Nancy Sinatra

Nancy Sinatra

par Emmanuel Durocher le 30/12/2004

Note: 9.0    
Morceaux qui Tuent
Let me kiss you


Ça peut être marrant les autocollants sur les disques ! Celui-ci annonce le "retour de l'icône du cool"… icône de la fraîcheur à soixante quatre ans ? ou message hautement subliminal annonçant le retour d'une des plus grandes (pas par le taille) chanteuses des années soixante ?

Un "retour" médiatique s'entend, car Nancy Sinatra, même oubliée, n'a jamais cessé de chanter ni d'enregistrer des albums (celui-ci doit être son dix sept ou dix huitième), et ces derniers temps ses chansons réapparaissent, "These boots are made for walking" en pub TV, "Bang bang" dans la BO de "Kill Bill" du grand (Tarantino), une rediffusion de James Bond ("On ne vit que deux fois") ou des reprises, de plus (le superbe "Sand" par Lisa Germano et OP8) ou moins ("Somethin' stupid" par Nicole Kidman et Robbie Williams) bon goût. Mais cette célébration ne semble pas se limiter pas à ces anecdotes puisqu' aujourd'hui son influence est revendiquée.

C'est ainsi sa fille aînée AJ Azzarto et son mari Matt (musiciens dans des groupes indépendants américains) qui ont réussi à convaincre maman de participer à un projet où des artistes-admirateurs lui composeraient de nouveaux titres. Morrissey himself (idole de jeunesse de AJ), Thurston Moore (Sonic Youth), Joey Burns (Calexico), Jarvis Cocker et Richard Hawley (Pulp), Bono et The Edge (U2), Jon Spencer, Steve Van Zandt et quelques potes... Du beau monde et une prise de position musicale respectable de Nancy Sinatra, plus artistique que commerciale. Cela restait cependant une exercice périlleux pour la fille quand on sait que les chansons de la mère restent associées dans l'imaginaire à Lee Hazlewood et à leurs duos entre 1966 et 1969 - avec des titres aussi importants que "Some velvet morning", "Summer wine", "Lady bird" ou "Sand" - et que ce genre de projet - "interprète avec pleins de compositeurs qui rendent hommage" - est plutôt casse-gueule (cf Marianne Faithfull).
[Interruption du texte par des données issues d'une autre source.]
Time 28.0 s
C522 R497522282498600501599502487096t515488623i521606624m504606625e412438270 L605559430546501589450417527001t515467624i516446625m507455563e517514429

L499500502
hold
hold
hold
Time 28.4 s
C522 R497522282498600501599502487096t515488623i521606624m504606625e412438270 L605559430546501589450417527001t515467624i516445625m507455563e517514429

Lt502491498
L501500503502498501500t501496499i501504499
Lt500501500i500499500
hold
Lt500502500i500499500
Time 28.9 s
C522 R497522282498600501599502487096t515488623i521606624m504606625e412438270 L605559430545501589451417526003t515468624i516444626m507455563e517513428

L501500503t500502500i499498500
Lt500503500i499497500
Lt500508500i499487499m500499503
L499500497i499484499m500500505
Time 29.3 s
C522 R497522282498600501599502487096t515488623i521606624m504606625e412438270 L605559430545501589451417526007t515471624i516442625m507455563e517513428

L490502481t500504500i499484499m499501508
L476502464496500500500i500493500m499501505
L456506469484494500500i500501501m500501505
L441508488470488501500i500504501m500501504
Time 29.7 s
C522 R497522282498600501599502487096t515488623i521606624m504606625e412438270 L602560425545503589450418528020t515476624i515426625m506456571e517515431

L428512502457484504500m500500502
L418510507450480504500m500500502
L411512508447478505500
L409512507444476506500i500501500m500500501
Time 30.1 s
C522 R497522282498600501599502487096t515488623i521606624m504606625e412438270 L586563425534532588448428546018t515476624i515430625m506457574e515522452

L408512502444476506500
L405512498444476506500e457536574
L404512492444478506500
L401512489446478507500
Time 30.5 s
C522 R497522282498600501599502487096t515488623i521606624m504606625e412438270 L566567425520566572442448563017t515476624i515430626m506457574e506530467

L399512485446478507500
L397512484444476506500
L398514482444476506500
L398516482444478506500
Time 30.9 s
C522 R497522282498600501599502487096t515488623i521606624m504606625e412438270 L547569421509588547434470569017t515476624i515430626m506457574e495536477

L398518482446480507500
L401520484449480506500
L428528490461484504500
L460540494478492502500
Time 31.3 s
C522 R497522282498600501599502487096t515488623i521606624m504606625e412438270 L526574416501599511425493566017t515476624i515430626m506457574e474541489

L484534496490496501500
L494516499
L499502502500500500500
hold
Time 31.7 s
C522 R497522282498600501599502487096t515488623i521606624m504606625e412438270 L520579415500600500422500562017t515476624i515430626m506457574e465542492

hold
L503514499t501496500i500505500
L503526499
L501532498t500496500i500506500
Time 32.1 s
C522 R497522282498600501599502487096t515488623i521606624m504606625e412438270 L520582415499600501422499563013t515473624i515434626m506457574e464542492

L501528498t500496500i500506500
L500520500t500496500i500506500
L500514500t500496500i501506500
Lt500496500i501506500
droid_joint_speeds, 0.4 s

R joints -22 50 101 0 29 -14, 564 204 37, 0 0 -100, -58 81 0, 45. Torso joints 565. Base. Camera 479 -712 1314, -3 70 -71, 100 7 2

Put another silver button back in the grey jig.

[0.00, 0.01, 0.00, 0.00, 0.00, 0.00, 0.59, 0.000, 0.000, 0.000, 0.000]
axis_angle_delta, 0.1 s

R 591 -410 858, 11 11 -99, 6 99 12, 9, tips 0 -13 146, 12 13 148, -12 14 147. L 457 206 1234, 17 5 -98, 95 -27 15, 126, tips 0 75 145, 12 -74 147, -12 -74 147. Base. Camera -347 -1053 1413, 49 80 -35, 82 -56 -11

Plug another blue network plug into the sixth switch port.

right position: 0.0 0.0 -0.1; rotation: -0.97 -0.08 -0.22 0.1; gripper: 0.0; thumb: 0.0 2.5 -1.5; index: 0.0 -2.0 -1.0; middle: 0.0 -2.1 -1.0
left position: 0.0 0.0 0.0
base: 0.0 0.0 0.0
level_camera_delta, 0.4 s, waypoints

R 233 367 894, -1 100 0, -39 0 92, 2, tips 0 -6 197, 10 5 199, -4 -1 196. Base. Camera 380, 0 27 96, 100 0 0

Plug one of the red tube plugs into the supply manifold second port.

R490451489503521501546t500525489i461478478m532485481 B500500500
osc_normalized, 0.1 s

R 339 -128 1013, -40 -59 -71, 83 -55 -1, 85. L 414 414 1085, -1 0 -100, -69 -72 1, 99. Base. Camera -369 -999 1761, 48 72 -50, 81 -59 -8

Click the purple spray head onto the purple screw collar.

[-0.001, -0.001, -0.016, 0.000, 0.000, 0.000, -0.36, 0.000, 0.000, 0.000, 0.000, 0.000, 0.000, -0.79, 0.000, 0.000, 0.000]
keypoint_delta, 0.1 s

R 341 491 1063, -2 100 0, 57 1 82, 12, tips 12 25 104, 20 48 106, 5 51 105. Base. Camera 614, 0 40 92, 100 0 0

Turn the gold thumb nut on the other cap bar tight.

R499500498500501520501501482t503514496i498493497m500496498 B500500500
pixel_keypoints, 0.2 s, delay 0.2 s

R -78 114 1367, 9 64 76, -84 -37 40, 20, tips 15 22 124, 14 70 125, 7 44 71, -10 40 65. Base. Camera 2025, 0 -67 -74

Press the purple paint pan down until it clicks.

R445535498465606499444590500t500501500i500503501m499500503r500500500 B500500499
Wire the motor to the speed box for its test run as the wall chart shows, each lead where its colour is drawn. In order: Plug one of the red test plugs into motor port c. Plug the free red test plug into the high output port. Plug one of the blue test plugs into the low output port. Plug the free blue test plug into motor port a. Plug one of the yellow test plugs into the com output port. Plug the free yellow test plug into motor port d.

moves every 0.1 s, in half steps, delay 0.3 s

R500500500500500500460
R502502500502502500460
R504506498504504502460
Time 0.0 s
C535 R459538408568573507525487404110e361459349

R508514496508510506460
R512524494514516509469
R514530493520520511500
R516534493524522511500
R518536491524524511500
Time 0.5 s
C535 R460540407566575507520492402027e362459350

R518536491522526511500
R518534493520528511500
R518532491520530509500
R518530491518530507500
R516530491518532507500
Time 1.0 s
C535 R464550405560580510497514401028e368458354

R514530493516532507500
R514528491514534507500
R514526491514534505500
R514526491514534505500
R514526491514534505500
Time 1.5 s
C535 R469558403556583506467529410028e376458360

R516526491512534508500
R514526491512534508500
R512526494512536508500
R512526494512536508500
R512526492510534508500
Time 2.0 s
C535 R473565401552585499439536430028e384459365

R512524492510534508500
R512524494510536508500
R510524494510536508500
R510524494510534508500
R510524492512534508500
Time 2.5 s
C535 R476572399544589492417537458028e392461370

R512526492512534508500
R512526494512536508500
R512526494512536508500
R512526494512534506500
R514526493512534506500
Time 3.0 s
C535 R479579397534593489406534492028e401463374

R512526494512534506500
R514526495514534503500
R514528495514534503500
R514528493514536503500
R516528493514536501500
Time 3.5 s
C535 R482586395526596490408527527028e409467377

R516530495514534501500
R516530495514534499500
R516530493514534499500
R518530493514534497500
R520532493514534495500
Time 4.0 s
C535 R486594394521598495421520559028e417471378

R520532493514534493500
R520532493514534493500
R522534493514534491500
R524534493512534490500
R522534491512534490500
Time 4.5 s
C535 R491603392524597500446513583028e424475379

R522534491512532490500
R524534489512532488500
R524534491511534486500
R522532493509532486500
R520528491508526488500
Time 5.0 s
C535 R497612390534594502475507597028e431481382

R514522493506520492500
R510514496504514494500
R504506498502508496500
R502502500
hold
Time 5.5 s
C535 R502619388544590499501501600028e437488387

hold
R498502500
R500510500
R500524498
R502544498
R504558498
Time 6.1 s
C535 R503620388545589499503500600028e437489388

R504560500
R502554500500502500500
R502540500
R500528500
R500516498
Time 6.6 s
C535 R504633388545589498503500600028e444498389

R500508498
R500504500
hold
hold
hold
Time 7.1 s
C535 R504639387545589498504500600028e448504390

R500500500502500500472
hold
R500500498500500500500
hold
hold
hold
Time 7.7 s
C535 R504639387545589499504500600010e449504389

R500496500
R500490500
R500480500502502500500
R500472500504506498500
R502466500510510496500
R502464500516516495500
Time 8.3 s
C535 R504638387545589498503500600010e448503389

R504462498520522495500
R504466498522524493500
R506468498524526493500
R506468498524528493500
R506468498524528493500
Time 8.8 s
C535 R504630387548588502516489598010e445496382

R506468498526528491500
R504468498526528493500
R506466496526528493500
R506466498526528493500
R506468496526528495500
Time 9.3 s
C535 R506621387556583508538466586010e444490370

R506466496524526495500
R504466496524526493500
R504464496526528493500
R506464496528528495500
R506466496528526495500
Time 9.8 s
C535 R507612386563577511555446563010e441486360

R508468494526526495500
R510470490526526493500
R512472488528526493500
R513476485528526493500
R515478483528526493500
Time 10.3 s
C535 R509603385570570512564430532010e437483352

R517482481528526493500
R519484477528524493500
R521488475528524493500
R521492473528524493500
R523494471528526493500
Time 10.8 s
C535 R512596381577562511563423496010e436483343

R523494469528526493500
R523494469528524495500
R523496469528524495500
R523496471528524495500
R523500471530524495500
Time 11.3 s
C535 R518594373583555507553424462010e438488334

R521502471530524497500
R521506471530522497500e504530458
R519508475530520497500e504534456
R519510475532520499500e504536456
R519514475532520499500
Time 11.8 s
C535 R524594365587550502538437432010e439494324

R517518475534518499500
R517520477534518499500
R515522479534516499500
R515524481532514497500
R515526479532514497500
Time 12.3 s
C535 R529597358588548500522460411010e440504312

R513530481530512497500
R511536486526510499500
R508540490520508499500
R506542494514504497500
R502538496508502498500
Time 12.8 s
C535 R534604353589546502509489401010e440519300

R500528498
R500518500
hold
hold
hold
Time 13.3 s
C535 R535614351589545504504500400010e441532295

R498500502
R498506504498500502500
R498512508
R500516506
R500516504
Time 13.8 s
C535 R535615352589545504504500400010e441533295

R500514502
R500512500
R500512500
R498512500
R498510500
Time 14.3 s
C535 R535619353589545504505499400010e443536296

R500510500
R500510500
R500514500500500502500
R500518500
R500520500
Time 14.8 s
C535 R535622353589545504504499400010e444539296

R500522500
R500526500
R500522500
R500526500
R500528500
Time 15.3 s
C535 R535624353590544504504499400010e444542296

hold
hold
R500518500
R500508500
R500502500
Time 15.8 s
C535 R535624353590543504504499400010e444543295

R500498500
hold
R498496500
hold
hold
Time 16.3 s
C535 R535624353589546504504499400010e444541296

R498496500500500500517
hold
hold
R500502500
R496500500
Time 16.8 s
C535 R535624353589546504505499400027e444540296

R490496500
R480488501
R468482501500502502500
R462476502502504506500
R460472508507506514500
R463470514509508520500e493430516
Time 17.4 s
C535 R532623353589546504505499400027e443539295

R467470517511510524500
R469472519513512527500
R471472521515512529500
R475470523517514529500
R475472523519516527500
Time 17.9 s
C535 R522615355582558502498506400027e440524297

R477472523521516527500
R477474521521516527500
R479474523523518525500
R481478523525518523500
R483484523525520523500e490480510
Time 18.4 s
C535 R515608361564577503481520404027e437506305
La pochette de l'album, simple et sans effets, montre son visage en noir et blanc, pas très net, interdisant de lui donner un âge, soulignant un peu plus le caractère intemporel de sa musique : d'entrée, "Burnin' down the spark", la collaboration avec Joey Burns de Calexico séduit, les sonorités tex-mex s'adaptent à merveille à sa voix et fixent d'emblée le haut niveau de l'album. Les artistes ont écrit sans concession et la chanteuse s'épanouit dans des registres différents (et cette voix, à se demander qui est "The Voice" dans la famille !) : les magnifiques ballades hazlewoodienne de Cocker et Hawley ("Don't let him waste your time", "Baby's coming back to me"), la comptine "Momma's boy" de Thurston Moore que l'on dirait chantée par une fillette ou le blues de "Ain't no easy way" avec Jon Spencer. La palme revient cependant à "Let me kiss you" déjà présent sur "You are the quarry" de Morrissey, une version féminine où l'ancien chanteur des Smiths s'invite par moments et qui semble avoir été écrite comme une ode douce-amère à la déesse en bottes faites pour marcher. Quel dommage que l’album se termine par le médiocre "Two shots of happy, one shot U2 sad" de Bono et The Edge de U2, sorte de jazz vocal sans âme comme on en entend trop par les temps qui courent.

Un exercice inégal donc mais de très haut vol, qui donne une seule envie, que ce one-shot se continue avec d'autres invités (Radiohead, Kings of Convenience, Mirwais…), mais chère Nancy, ne perdez pas trop de temps car contrairement à ce que dit une de vos chansons "You only live once".